If there is a single DNS server for looking up all mapping, then in
the "vast majority of cases", it must know the mapping itself, or
have cached it via a recent (very recent - see your previous
expressed desire to allow end-users to set very short caching times)
lookup to an authoritative server.  So such a DNS server needs to be
able to cache most of the world's mapping.  I think you can do this -
but it is at odds with LISP principles.

I think you can have multiple such DNS-like servers around the Net,
each of them caching quite a lot of the mapping.  However, you can't
then allow end-user networks to set very short caching times, because
this imposes unreasonable costs on whoever runs these DNS-like servers.

I don't understand why the LISP team doesn't recognise the
contradictions inherent in such design choices.  Sure you can fix one
problem by doing a bunch of stuff XX, but if it messes up some other
thing - such as enabling end-users to set short caching times without
burdening anyone - and if you can't think of another solution,
perhaps it is best to back-track and make some better architectural
choices.


>> An advantage of ALT ... is that it would be possible, in principle, to
>> send the initial data packet along it, so it is actually delivered to
>> the ETR without the ITR having to know the mapping yet.
> 
> There might yet be some experimentation with that, to see how well it
> works in practise.

Yes - but then you need to have a much higher capacity in the ALT
network, since these could be long data packets - 1500 bytes or in
the future, ~9k bytes.

You already have fundamental problems making the ALT network robust
and efficient, just for short mapping requests.

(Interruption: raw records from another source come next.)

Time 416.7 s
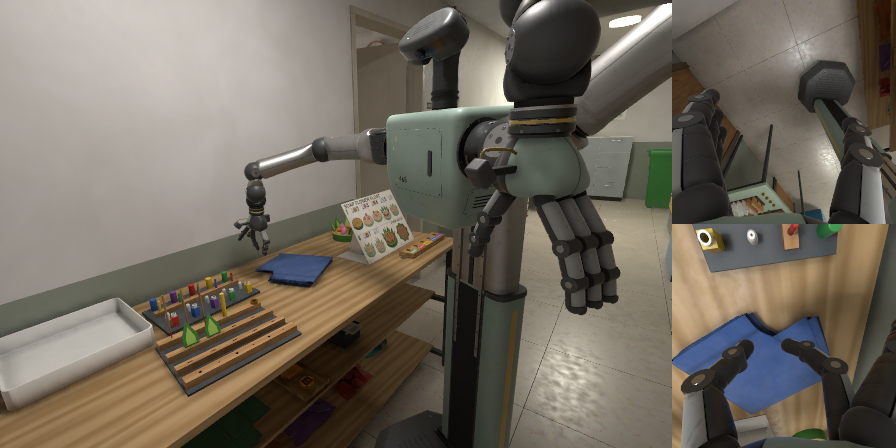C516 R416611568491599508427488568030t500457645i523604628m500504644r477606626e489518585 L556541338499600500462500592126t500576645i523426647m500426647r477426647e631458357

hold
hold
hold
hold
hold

To handle real traffic packets, you would also need to solve the
PMTUD problems which exist over the ALT part of the path.  The
traffic packets are encapsulated with the ITR's address as the outer
header's source address.  How is the ITR (which is the only one to
know the sender's address) going to create a PTB for it when the
encapsulated packet is too long for a next-hop MTU in the ALT network?

What if this path over the ALT network has a ~1500 MTU and
the ITR to ETR path (which the ITR doesn't yet know) has a ~9k MTU.
Then, the PTB would make the sending host send only ~1500 byte
packets despite the ITR to ETR path being able to support
jumboframes.   The only solution is to fragment the encapsulated
traffic packet in the ALT network.  Now your ALT network needs even
greater capacity and reliability than before.


>> DNS has always been an obvious choice of looking up mapping.
> 
> The proposed DNS-based system does not (for a variety of reasons) actually
> store the mappings themselves.

Then how can the majority of them be answered with a single query?

If there's no caching, then the ITR or Map Server must be able to
already know the IP address of the authoritative DNS-like server.
But there will be so many of these, that it will need to do a DNS
lookup first - so you can't do it in a single query - response cycle.

Also, these DNS-like lookups can't be run by end-user networks
themselves - that would mean they are on EID space and you would have
to do a mapping lookup as part of doing another mapping lookup.  So
they need to be run by some other organisation.  If the end-user
network has a lot of queries, due to being a popular network and/or
due to it having very short caching time, then there needs to be a
way they can pay whoever runs the DNS for their part of the EID space.